I do wonder though... everyone that migrated their servers from cPanel to DirectAdmin, did any of your subdomains on cPanel have certificates and now are they working on DirectAdmin?

The line between addon domains, subdomains, and parked domains has really been blurred. I really wouldn't mind an industry wide shift into recognizing all of these titles as just "addon" domains or "additional" domains, whatever you want to call them.

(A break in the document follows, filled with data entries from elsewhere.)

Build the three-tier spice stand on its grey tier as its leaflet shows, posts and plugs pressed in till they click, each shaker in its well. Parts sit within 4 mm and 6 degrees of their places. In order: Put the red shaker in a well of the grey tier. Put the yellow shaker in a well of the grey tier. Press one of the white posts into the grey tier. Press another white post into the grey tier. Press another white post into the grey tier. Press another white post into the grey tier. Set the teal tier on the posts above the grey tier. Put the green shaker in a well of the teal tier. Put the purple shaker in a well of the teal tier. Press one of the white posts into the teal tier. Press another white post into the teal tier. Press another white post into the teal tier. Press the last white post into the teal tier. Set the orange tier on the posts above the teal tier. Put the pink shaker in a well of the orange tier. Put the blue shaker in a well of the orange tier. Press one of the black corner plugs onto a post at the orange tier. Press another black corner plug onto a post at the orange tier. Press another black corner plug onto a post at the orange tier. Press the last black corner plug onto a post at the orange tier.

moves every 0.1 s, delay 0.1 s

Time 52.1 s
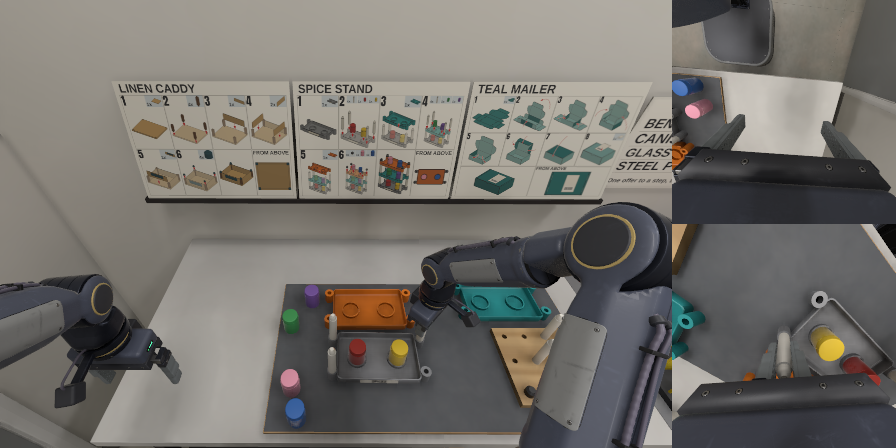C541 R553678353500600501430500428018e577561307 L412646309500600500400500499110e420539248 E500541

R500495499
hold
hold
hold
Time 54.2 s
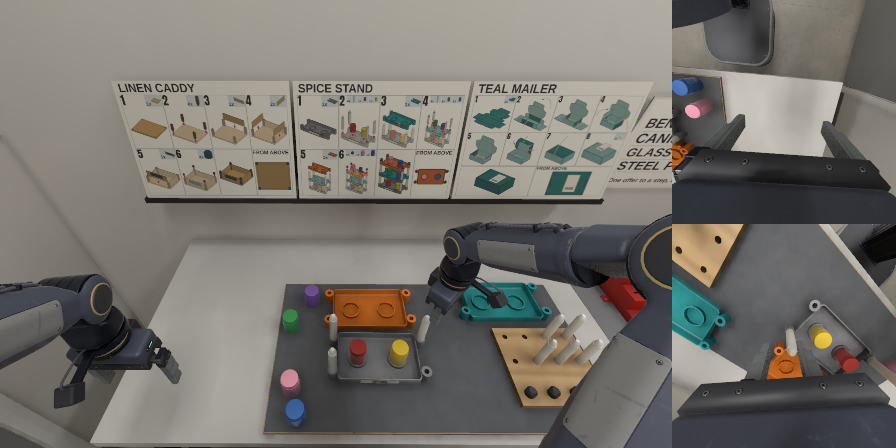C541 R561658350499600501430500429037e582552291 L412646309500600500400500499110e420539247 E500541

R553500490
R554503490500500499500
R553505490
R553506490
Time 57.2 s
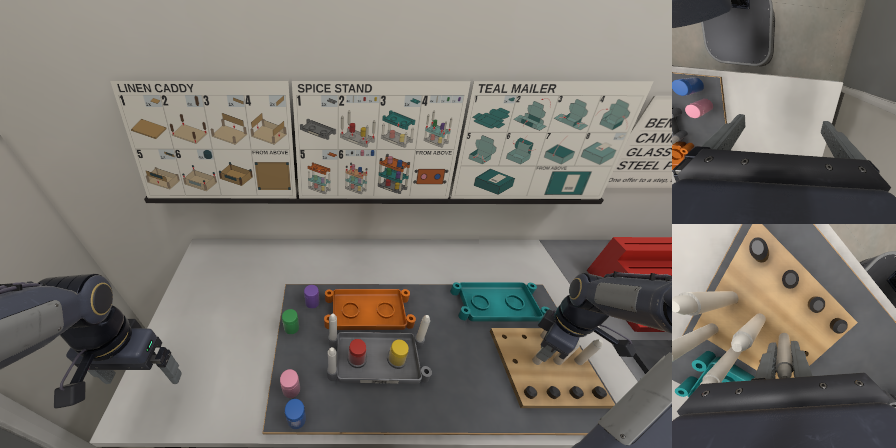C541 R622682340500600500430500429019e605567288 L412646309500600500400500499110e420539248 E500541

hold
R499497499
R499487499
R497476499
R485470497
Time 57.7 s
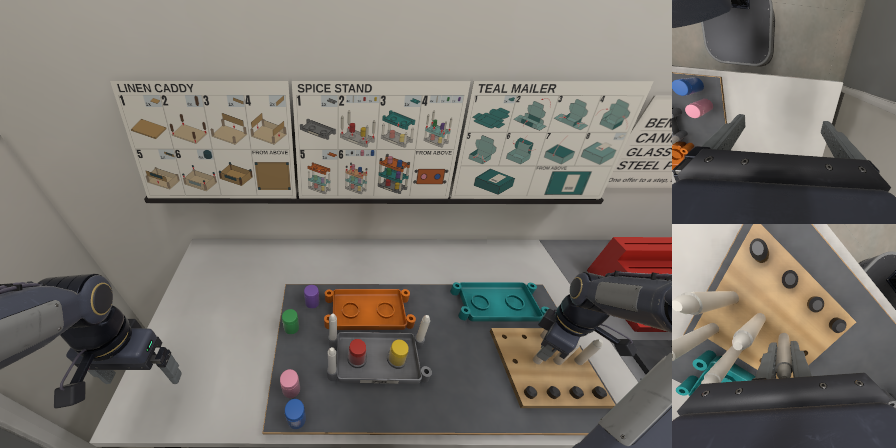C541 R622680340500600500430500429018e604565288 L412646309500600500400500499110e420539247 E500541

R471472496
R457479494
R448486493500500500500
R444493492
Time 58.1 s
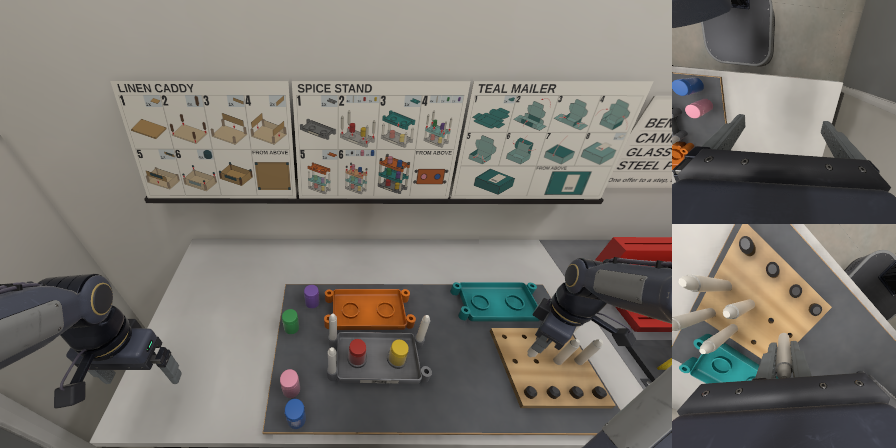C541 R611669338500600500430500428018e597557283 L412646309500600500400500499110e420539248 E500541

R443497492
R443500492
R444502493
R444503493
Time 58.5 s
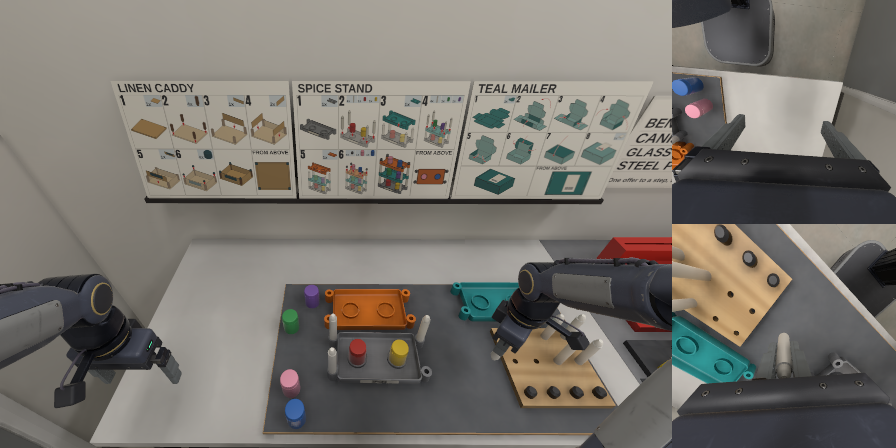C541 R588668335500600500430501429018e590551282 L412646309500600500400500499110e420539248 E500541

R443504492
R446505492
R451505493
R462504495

A parked domain (alias) is just a domain name that shares the same DocumentRoot as it's parent domain name.

A subdomain is just a domain name that leeches part of it's name from it's parent domain name, and probably has it's own DocumentRoot.

An addon (additional) domain is just a different domain name that uses it's own DocumentRoot.

All three operate within the same user space as the parent domain (i.e. the same Linux username space... what I refer to as the account).

All three of these can be clumped into one entity that takes two parameters... the domain name (or the subdomain, if you want to use a name that leeches off of it's parent) and the DocumentRoot (as it exists on the file system) to point to.
 
Sure you can have certificate on subdomain. It is three way to do it:

1: You just need to include the subdomains in the parent domains certificate. In Enhanced just go to the domain, then on the "SSL Certificates", then select "Free & automatic certificate from Let's Encrypt", then look under the heading "Let's Encrypt Certificate Entries", under that heading all subdomains you have created under this domain will be listed, you can then select them so that they will be included in the certificate.

2: Just create the subdomain as a regular domain, then you install certificate on it the same way as on any other domains.

3: Install a Let's Encrypt wildcard certificate, then all subdomains will have a valid certificate.
 
1: You just need to include the subdomains in the parent domains certificate. In Enhanced just go to the domain, then on the "SSL Certificates", then select "Free & automatic certificate from Let's Encrypt", then look under the heading "Let's Encrypt Certificate Entries", under that heading all subdomains you have created under this domain will be listed, you can then select them so that they will be included in the certificate.

While, technically true I suppose... this is messy. Every time you add a new subdomain, you have to reissue the certificate to include the full list of domains and subdomains. I just don't like to doing this. That's a personal opinion, though.

But this also doesn't work when you purchase a certificate. If you purchase a certificate for the main domain name, you often can't add additional SANs to those certificates very easily if at all (and at an additional cost). Of course, I suppose this begs the questions... "Why are you purchasing a secure certificate?" and that definitely has it's own merits.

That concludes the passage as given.